Tuesday, February 17, 2015

Codeforces Round #291 Div. 2 D - R2D2 and Droid Army

Problem Statement:
514D - R2D2 and Droid Army


Solution:
The problem statement is a bit hard to understand, but other than that the problem is excellent. I love the idea of combining binary search with segment tree / Fenwick tree!

The strategy is as follows: We want to know, for each i-th droid, what is the longest segment [j, i] possible such that we can kill all j-th to i-th droid using at most k shots (of course j \(\leq \) i). To find j, we can use binary search on [0, i] droids. If we need more than k shots to kill all droids in [j,i], we must increase j, since any choices of j less than the current j will also need more than k shots. Otherwise, if we need at most k shots to kill droids in [j,i], we can decrease j, since any choices of j bigger than the current j will also need at most k shots. What an awesome property.
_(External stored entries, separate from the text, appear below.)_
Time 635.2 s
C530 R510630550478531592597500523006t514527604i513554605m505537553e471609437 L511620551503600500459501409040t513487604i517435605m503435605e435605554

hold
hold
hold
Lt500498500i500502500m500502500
So what remains is to compute the minimum number of shots needed to kill all droids in [j,i]. For this purpose we can use segment tree or Fenwick tree. The tree will have m fields, one field for each type of "detail" (whatever it means), and each field keeps track of the largest number of details of that type possessed by droids in [j,i]. After building such a tree, computing the number of shots needed for each [j,i] will take \(O(\lg{N})\). Hence in total we will take \(O(N\lg{N}^2)\). (Btw there is an O(N) solution by simply iterating through the elements! The approach is explained in the official editorial).


#include <cstdio>
#include <algorithm>
#include <vector>
using namespace std;

int segtree[400005][6];
int cache[400005][6];
int a[100005][6];
int N,M,K;

void build(int p, int L, int R) {
    if(L==R){
        for(int i=0;i<M;++i){
            segtree[p][i] = a[L][i];
        }
        return;
    }
    int mid = (L+R)/2;
    build(2*p,L,mid);
    build(2*p+1,mid+1,R);
    for(int i=0;i<M;++i){
        segtree[p][i]=max(segtree[2*p][i],segtree[2*p+1][i]);
    }
}

int rmq(int p,int L,int R,int S,int T){
    if(R<S || T<L)return -1;
    if(S<=L && R<=T){
        for(int i=0;i<M;++i){
            cache[p][i]=segtree[p][i];
        }
        return p;
    }
    int mid=(L+R)/2;
    int left = rmq(2*p,L,mid,S,T);
    int right = rmq(2*p+1,mid+1,R,S,T);
    if(left==-1)return right;
    if(right==-1)return left;
    for(int i=0;i<M;++i){
        cache[p][i] = max(cache[left][i],cache[right][i]);
    }
    return p;
}

int main(){
    scanf("%d%d%d",&N,&M,&K);
    for(int i=0;i<N;++i){
        for(int j=0;j<M;++j){
            scanf("%d",&a[i][j]);
        }
    }
    build(1,0,N-1);
    int ans = -1;
    int b[6] = {0,0,0,0,0,0};
    for(int i=0;i<N;++i){
        int lo=0,hi=i,mid;
        while(lo<=hi){
            mid=(lo+hi)/2;
            int val = 0;
            int x = rmq(1,0,N-1,mid,i);
            for(int j=0;j<M;++j){
                val += cache[x][j];
            }
            if(val <= K){
                hi=mid-1;
                if(ans < i-mid+1){
                    ans = i-mid+1;
                    for(int j=0;j<M;++j)b[j]=cache[x][j];
                }
            }else{
                lo=mid+1;
            }
        }
    }
    for(int j=0;j<M;++j){
        if(j!=0)printf(" ");
        printf("%d",b[j]);
    }
    printf("\n");
    return 0;
}